Defendant was the acting anesthesiologist during Plaintiff’s colonoscopy.  (Def. UMF No. 1.)  Defendant presents expert evidence through William Mazzei, M.D., a board certified anesthesiologist, that Defendant’s care and treatment of Plaintiff was appropriate and within the standard of care required of an anesthesiologist.  (Def. UMF No. 1-8.)  Specifically, Dr. Mazzei opines that the informed consent that was given to Plaintiff was within the standard of care, and Defendant’s records show that she discussed the risks, benefits, and alternative procedures with Plaintiff, and answered all of Plaintiff’s questions.  (Def. UMF No. 3.)  In addition, the anesthesia care that Defendant provided was not related to Plaintiff’s bowel perforation.  (Def. UMF Nos. 4-5.)  Furthermore, the care for Plaintiff after the colonoscopy procedure was “exemplary” because once Plaintiff’s complaints of pain became abnormal, Defendant contacted the surgeon and arrangements were made to transfer Plaintiff.  (Def. UMF No 6.)  Plaintiff was transferred in an appropriate timeframe and there was no delay.  (Def. UMF Nos. 6-7.)  Dr. Mazzei further opines to a reasonable medical probability that no negligent act or omission by Defendant caused or contributed to any injury or harm to Plaintiff.  (Def. UMF Nos. 2-9.)  While Plaintiff did have a perforation, it was not caused by a negligent act on the part of Defendant.  (Def. UMF No. 7.)

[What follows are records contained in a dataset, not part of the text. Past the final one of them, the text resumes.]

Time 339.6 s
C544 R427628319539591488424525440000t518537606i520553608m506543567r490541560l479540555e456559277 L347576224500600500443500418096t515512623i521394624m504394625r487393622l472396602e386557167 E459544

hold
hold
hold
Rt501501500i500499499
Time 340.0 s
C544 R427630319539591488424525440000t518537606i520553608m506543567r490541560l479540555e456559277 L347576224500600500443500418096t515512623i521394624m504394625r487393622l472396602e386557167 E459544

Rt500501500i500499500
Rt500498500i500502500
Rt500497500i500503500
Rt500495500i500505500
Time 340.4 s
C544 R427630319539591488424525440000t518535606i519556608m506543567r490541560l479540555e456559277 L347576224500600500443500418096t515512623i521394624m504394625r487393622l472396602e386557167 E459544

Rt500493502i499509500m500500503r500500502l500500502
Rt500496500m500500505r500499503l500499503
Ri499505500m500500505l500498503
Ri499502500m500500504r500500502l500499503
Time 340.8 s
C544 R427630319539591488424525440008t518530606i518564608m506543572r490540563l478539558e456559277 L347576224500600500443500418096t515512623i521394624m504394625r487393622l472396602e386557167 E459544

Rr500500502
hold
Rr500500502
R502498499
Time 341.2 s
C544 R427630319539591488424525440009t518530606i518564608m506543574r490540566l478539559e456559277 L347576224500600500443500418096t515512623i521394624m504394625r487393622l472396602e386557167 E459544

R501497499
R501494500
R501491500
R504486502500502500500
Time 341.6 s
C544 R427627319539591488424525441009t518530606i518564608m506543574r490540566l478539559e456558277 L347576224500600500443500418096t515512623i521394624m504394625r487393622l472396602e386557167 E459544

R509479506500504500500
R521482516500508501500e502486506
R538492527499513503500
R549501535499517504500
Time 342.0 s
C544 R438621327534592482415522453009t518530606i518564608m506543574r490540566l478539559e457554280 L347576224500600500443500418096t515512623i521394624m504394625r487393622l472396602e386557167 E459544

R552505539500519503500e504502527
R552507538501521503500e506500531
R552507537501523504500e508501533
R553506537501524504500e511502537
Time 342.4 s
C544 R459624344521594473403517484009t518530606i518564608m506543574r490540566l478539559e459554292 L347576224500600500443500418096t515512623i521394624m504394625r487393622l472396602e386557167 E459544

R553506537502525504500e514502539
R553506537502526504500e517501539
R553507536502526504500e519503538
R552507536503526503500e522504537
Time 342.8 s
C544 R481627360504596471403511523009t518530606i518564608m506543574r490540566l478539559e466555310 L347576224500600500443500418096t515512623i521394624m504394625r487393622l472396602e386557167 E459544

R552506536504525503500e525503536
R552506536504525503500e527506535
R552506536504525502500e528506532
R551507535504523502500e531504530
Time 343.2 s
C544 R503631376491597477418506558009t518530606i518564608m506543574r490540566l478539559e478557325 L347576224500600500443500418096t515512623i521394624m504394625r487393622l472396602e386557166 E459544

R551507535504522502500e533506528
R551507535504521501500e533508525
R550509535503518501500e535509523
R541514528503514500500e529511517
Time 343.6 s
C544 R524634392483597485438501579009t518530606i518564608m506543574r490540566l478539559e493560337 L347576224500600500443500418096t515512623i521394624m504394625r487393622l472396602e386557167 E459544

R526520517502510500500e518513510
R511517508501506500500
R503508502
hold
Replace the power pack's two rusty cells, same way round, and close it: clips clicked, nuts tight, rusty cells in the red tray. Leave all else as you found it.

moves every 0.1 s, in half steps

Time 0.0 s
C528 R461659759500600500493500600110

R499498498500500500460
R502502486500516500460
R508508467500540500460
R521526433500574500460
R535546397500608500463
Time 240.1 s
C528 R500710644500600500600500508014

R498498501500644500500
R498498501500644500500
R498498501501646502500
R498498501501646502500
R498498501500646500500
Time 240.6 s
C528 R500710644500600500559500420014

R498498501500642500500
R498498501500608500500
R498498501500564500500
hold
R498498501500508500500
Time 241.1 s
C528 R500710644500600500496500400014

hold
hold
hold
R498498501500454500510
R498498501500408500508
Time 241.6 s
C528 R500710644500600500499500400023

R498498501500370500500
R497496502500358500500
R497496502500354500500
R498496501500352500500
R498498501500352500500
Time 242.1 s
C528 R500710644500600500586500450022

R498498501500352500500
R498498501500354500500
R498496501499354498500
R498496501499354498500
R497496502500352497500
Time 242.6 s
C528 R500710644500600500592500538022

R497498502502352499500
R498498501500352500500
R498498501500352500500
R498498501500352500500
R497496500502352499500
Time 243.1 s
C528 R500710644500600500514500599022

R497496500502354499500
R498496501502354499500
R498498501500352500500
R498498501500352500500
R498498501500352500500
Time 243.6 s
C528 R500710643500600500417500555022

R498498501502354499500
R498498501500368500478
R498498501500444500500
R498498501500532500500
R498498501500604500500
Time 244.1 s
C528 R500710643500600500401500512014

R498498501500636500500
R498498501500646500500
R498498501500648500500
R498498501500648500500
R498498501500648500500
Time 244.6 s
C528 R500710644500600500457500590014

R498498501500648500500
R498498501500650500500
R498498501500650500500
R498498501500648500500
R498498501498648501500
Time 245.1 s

Here, Defendant has provided evidence to establish that she did not breach a duty, as her care of Plaintiff was within the community standard of care for an anesthesiologist.  In addition, Defendant has provided evidence to establish that she did not cause Plaintiff’s perforation, or any of the resulting damages arising from that perforation.

Accordingly, Defendant has negated the elements for breach of duty, causation, and damages for Plaintiff’s medical malpractice cause of action.  This shifts the burden to Plaintiff to offer evidence to establish a triable issue of material fact as to the elements of breach of duty, causation, and damages.

Plaintiff failed to file an opposition and meet his burden by providing evidence to establish triable issue of facts, as to the elements that Defendant negated.

Thus, Defendant’s Motion for Summary Judgment is GRANTED.    

3. Conclusion 

 Defendant’s Motion for Summary Judgment is GRANTED.   

Defendant is ordered to give notice.

PLEASE TAKE NOTICE:

·       Parties are encouraged to meet and confer after reading this tentative ruling to see if they can reach an agreement.

·       If a party intends to submit on this tentative ruling, the party must send an email to the court at sscdept31@lacourt.org with the Subject line “SUBMIT” followed by the case number.  The body of the email must include the hearing date and time, counsel’s contact information, and the identity of the party submitting. 

·       Unless all parties submit by email to this tentative ruling, the parties should arrange to appear remotely (encouraged) or in person for oral argument.  You should assume that others may appear at the hearing to argue. 

·       If the parties neither submit nor appear at hearing, the Court may take the motion off calendar or adopt the tentative ruling as the order of the Court.  After the Court has issued a tentative ruling, the Court may prohibit the withdrawal of the subject motion without leave.